摘要簡介:
With the advance of modern high-speed computers, now we can try
computation intensive approaches that were deemed too inefficient for
practical problems. These approaches include adaptive learning
systems such as artificial neural networks and adaptive networks,
and innovative optimization techniques such as genetic algorithms (GA)
and simulated annealing.
These approaches, together with fuzzy set theory as a knowledge
representation tool, form the constituents of the so-called soft
computing that has been used for real-world problems such as
character recognition, color recipe prediction and adaptive control.
This project applies the aforementioned soft computing techniques
to a challenging real-world problem: automatic speaker recognition
(ASR). Given a speech input, the objective of ASR is to output
the identity of the person most likely to have spoken.
One application of ASR is to enhance human-machine interface.
For instance, voice activated computer should be programmed to adapt
and respond to the current user. Security applications of ASR
are plenty, for instance, security check when entering a building
or accessing a bank account. Moreover, ASR has the convenience of
easy data collection over the telephone.
This project emphasizes on both research and software/hardware
implementation.
ASR is a difficult problem in pattern recognition. It involves
typically a huge amount of data and we need to apply digital signal
processing techniques to down-size the data dimension and
extract relevant features for further processing of data
classification or discriminant analysis. For such a difficult
problem, a single approach is usually not enough and we need a
collection of various methodologies to complement each other to
accomplish the task.
For research part, we will tackle ASR with both soft-computing
techniques and conventional statistical pattern recognition.
We have been working on neuro-fuzzy and soft-computing techniques
for several years and the applications include
time series prediction, data classification, nonlinear system
identification, noise cancellation, channel equalization,
adaptive control, printed character recognition,
and inverse kinematics problems.
We shall apply the soft-computing techniques (neural networks, fuzzy
logic, adaptive neuro-fuzzy systems, genetic algorithms and simulated
annealing) we gained over years to ASR, and complement it with
conventional statistical pattern recognition such as Baysian
approach.
For software implementation, our primary tools are MATLAB and C.

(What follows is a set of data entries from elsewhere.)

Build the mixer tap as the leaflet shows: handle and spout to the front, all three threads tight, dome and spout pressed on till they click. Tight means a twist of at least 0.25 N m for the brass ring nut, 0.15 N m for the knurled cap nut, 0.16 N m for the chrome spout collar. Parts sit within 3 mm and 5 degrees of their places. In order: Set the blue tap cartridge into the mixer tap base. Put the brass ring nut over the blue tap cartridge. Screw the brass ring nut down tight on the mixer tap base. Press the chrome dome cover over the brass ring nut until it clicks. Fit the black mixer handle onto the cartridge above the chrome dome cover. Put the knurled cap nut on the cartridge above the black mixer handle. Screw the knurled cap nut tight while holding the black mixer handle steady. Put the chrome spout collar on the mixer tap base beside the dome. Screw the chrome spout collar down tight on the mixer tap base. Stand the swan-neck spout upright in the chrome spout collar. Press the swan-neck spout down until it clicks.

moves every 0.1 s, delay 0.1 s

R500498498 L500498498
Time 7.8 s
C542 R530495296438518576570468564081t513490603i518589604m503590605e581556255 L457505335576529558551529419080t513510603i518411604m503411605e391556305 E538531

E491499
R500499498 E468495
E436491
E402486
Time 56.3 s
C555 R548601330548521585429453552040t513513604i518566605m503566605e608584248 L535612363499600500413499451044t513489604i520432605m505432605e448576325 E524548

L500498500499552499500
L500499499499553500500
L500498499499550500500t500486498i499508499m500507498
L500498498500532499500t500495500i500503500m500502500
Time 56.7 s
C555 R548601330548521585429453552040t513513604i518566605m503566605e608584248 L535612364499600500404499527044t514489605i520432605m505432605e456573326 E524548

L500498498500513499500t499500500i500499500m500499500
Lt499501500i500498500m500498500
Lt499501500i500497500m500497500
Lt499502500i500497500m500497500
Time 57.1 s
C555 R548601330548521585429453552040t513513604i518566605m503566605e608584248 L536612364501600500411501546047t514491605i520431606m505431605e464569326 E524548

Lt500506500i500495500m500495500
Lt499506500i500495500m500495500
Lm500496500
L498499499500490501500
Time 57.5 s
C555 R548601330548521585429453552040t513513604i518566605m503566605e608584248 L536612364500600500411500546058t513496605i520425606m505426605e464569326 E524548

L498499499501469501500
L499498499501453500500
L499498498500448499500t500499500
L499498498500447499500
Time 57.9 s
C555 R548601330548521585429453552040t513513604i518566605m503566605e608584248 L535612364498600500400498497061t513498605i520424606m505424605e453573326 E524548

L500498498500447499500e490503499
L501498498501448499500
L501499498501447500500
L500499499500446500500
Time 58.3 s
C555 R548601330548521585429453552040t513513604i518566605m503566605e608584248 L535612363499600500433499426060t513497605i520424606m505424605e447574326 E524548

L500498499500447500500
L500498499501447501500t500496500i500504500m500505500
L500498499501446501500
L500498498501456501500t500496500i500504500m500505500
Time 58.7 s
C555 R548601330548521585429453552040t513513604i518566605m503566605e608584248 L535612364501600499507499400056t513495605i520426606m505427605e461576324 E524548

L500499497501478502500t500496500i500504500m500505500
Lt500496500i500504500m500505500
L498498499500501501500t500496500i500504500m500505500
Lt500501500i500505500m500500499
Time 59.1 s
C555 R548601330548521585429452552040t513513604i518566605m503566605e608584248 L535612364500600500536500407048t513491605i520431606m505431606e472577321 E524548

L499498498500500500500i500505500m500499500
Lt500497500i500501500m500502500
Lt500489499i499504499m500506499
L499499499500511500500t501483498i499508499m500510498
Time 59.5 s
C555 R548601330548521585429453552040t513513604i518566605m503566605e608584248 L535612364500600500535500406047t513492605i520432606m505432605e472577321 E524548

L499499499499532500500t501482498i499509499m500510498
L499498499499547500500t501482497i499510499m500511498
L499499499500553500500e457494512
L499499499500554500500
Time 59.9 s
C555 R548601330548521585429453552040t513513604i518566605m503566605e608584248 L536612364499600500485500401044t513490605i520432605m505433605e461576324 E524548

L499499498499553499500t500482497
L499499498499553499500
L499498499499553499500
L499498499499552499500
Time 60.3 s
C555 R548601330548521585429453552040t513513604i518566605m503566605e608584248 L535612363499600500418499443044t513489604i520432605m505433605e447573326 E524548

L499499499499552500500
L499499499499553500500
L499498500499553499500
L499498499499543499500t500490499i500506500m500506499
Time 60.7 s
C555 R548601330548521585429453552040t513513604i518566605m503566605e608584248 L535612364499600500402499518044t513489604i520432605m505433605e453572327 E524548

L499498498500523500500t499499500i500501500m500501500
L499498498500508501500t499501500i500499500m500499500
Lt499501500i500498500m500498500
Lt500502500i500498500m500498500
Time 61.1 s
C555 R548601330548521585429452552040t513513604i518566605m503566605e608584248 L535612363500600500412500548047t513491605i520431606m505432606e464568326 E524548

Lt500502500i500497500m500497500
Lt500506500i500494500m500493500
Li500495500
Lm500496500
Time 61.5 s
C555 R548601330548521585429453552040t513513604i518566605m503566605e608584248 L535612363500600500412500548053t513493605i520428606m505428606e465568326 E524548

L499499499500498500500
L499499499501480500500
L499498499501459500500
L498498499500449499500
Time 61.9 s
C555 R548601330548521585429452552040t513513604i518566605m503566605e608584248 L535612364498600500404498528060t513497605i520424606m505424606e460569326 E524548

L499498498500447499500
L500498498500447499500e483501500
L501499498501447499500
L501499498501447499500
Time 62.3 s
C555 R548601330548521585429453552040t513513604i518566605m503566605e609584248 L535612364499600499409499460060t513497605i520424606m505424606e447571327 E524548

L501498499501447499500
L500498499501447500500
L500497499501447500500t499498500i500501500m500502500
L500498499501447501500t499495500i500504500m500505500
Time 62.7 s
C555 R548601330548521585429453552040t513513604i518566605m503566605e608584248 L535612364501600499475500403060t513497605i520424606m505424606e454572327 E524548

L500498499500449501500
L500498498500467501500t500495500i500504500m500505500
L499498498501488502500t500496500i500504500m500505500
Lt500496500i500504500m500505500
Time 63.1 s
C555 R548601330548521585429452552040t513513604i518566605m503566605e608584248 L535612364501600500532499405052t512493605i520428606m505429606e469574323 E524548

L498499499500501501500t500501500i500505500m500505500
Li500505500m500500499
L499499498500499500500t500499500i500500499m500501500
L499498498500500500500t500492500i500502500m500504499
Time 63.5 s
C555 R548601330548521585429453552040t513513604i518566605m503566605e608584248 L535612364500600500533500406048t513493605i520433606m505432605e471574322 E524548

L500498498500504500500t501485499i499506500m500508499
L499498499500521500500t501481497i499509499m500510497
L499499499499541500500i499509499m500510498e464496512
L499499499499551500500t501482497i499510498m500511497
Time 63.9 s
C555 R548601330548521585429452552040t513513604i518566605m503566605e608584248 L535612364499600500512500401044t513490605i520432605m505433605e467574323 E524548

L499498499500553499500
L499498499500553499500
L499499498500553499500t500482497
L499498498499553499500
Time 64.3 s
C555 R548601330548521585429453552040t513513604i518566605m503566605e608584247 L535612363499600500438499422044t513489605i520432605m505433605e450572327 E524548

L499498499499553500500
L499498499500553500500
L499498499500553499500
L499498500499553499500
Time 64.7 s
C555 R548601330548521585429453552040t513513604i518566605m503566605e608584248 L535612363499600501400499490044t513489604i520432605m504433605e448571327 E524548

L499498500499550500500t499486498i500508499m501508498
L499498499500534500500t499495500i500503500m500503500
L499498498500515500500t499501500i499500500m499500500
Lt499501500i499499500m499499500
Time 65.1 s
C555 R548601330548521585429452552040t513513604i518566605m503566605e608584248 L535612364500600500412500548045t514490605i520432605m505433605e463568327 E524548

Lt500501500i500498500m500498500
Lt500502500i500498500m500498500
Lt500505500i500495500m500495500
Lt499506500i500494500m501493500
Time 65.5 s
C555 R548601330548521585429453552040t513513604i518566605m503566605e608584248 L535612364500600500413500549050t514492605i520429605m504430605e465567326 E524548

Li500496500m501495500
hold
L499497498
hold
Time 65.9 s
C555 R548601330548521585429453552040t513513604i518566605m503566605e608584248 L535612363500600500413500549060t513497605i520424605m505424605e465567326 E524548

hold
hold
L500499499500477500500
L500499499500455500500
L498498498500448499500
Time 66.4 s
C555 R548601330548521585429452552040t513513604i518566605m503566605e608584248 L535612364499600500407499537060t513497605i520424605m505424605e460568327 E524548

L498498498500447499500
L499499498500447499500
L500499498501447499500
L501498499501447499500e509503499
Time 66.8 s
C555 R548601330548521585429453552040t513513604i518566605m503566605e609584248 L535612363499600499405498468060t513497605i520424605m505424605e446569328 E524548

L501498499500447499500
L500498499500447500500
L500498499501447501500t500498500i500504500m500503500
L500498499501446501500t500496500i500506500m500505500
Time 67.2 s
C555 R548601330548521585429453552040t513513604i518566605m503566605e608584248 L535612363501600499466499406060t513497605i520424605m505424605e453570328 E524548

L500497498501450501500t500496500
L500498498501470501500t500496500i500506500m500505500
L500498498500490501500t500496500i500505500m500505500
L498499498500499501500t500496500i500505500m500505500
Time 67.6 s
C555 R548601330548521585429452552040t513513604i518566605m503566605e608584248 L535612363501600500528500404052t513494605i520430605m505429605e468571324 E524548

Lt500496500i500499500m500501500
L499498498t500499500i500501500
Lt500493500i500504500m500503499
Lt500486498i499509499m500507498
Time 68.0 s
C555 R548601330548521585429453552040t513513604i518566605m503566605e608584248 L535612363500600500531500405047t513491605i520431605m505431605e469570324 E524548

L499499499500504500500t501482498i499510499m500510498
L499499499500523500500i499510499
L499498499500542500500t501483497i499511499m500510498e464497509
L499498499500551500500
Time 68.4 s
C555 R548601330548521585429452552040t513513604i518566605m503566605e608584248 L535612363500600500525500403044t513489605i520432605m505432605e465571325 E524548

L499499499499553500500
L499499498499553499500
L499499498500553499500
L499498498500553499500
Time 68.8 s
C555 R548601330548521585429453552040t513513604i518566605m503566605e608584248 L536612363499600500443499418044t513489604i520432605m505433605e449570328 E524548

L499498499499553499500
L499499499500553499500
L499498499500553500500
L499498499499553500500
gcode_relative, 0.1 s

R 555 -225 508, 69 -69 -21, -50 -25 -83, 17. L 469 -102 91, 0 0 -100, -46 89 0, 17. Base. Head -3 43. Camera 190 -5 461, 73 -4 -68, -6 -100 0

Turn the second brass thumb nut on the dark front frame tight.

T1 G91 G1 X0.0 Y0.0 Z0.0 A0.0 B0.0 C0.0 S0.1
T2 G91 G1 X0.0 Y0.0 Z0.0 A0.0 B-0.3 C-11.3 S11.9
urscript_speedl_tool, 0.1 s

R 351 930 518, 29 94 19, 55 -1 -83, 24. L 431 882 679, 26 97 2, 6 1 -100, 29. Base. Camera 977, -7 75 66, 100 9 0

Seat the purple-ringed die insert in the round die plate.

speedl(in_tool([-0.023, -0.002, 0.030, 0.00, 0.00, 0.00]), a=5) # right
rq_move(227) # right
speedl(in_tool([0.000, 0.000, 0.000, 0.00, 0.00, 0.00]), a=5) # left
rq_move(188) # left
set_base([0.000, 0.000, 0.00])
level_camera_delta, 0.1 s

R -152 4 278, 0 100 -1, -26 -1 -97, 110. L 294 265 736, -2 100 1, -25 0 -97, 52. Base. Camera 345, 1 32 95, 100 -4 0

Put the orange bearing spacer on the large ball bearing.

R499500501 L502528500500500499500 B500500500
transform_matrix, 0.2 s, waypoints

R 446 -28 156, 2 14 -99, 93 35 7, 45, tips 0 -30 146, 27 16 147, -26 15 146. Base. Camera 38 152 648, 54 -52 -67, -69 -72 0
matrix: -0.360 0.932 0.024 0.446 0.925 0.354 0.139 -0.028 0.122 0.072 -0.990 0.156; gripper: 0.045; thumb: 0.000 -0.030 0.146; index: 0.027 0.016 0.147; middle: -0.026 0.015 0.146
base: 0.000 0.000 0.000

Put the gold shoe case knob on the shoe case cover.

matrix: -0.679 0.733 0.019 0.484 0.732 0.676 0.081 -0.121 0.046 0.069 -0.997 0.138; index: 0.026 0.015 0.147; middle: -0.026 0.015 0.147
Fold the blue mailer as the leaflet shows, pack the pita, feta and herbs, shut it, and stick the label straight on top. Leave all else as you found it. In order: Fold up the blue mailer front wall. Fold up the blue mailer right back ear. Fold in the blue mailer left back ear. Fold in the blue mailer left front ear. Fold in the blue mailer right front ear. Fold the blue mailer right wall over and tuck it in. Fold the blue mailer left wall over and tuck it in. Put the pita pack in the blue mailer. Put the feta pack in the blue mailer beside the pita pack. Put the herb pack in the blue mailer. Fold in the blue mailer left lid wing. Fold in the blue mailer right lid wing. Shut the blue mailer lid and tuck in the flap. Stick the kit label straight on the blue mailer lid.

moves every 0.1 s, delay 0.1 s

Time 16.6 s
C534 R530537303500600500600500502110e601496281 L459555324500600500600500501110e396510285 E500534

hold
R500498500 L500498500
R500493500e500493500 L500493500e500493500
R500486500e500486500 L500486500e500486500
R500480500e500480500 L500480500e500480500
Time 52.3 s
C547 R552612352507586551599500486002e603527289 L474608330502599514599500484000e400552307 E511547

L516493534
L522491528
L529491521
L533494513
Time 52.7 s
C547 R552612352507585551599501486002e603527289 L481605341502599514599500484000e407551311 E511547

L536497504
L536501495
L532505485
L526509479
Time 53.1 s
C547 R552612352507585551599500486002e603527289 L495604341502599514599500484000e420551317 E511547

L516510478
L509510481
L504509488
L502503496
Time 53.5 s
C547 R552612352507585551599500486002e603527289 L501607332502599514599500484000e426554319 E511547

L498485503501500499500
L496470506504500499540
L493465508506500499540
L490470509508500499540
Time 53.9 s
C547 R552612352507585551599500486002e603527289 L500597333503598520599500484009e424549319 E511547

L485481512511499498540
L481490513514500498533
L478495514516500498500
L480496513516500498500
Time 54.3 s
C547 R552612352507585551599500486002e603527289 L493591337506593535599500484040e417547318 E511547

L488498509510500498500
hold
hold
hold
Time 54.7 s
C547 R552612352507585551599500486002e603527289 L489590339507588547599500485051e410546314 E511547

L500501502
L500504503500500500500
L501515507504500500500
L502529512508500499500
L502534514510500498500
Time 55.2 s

MATLAB is an integrating environment for scientific computation and
data visualization tool. We have positive experiences using MATLAB
to deliver GUI-based fuzzy product [], and we expect to have GUI based
demo as the product of this project. For computation-intensive and
non-vectorizable operation, we will resort to C language for high
speed.
For hardware implementation, our goal is to set up a hardware system
using a Pentium PC and dSPACE 1102 controller board to take audio
signal from a speaker, do FFT and feature extraction, feed the
features to a trained classifier, and return the identity of the
speaker on the fly. The whole process is time consuming; it is
virtually impossible to do on-line identification without hardware
support.
To sum up, this project is well balanced in terms of research and
implementation. We will benefit from the research of using soft
computing and statistical approaches for speaker recognition; this
paves the avenue to a more difficult problem of speech recognition.
The hardware implementation can prove its feasibility and provide
a demonstration for further exploration and possible commercialization.